PopGenome - christianparobek/cambodiaWGS GitHub Wiki

PopGenome on CRAN
PopGenome manual
PopGenome vignettes
PopGenome paper

To run ms and msms, we need to put the executable/folder in our workspace. For ms, download the ms source code here, upload to Kure, and compile using gcc -o ms ms.c streec.c rand1.c -lm. Finally, take the ms executable and put it in the PopGenome folder.

Looking for selective sweeps:

Hitchiking events can "greatly reduce differentiation among subdivided populations" (Kim 2002, Stephan 1998). Could the fact that we see essentially zero structuring in the P. vivax populations indicate that there's lots of selective sweeps going on in these populations?

####Hypotheses to Explain Difference in Pv and Pf Population Structure:

P. vivax is better at recombining with broadly dispersed isolates.
Hitchiking events keep differentiation between subpopulations low. Implication would be that there are more hitchiking events in P. vivax than in P. falciparum. Does "background selection" have some light to shed on this?
Gates & WHO anti-ART-R interventions have reduced P. falciparum's ability to recombine and has fractured this population into subpopulations while it has not had the same effect on P. vivax in Cambodia.
There are different genetic backgrounds in Cambodian P. falciparum that are being maintained for whatever reason (ART-R?), whereas that's not the case for P. vivax.
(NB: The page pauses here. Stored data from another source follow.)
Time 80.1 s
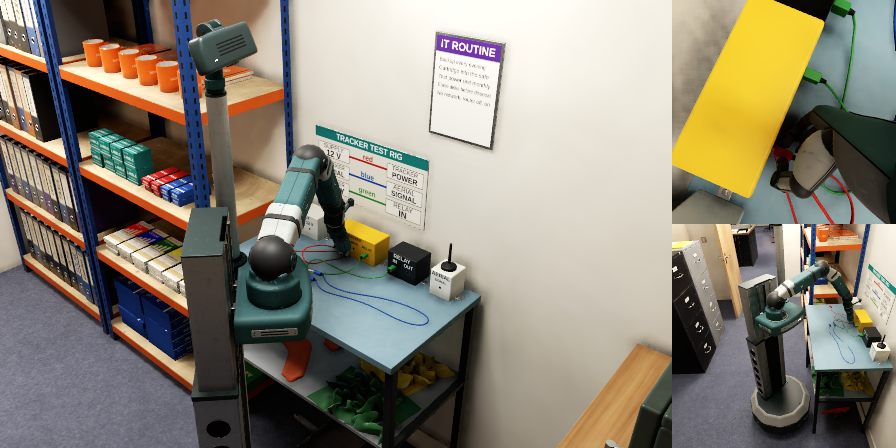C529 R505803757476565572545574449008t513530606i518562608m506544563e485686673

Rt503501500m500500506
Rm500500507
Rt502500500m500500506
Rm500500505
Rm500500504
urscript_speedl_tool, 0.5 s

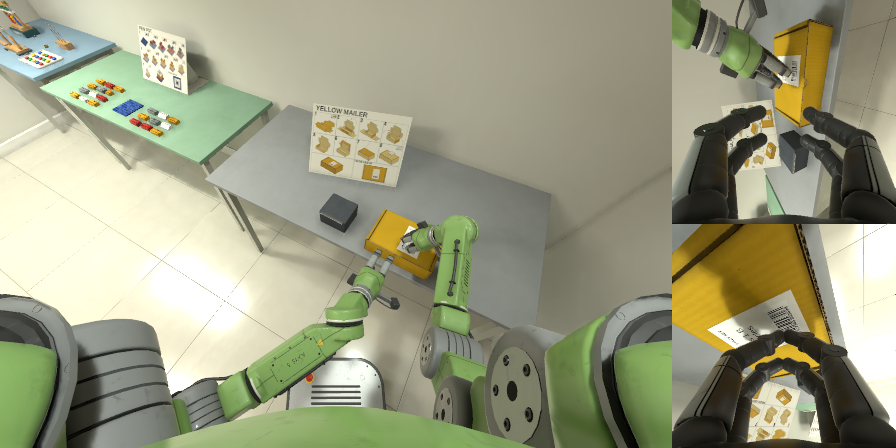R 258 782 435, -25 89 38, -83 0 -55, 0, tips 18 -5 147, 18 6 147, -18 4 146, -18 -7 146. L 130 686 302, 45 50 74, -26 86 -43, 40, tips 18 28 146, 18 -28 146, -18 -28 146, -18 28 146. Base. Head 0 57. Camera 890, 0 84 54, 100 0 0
Since we have the first sympatric whole-genome datasets, we could maybe test out some of these hypotheses to figure out what the truth is.

For all of our gene- and exon-wise tests, is the fact that we have MOI>1 in many samples a big problem? If it calculates stats (Tajima's D, Fst) by allele, then could these MOI>1 samples be introducing false alleles into the population? SNP-by-SNP, MOI>1 is not a problem. But maybe it is gene-by-gene?

#####05 May 2015 Got a list of P. vivax and P. falciparum orthologs from PlasmoDB. Susanne helped me I think. These should be all the orthologs for which there is a 1:1 comparison - one from Pv and one from Pf. To process the file I downloaded from PlasmoDB, I did this:

grep "PVX" GenesByOrthologs_summary.txt | grep -v ", PF" | cut -f 1,2 > pv_pf_orthologs.txt

#####23 May 2015 GO term enrichment is possible with PlasmoDB. When I take the list of genes with a detaTajD < -3 (i.e. genes which have a higher Tajima's D in P. falciparum than in P. vivax), we find a Bonferroni-corrected p-value of ~0.025 for metal/cation/ion-binding proteins. This is a 5x enrichment (23 genes out of a background of 434). On the other extreme, for the genes with deltaTajD > 1 (i.e. genes that have higher Tajima's D in P. vivax than in P. falciparum), there may be a slight but statistically significant enrichment for genes that are part of celluar differentiation / developmental processes.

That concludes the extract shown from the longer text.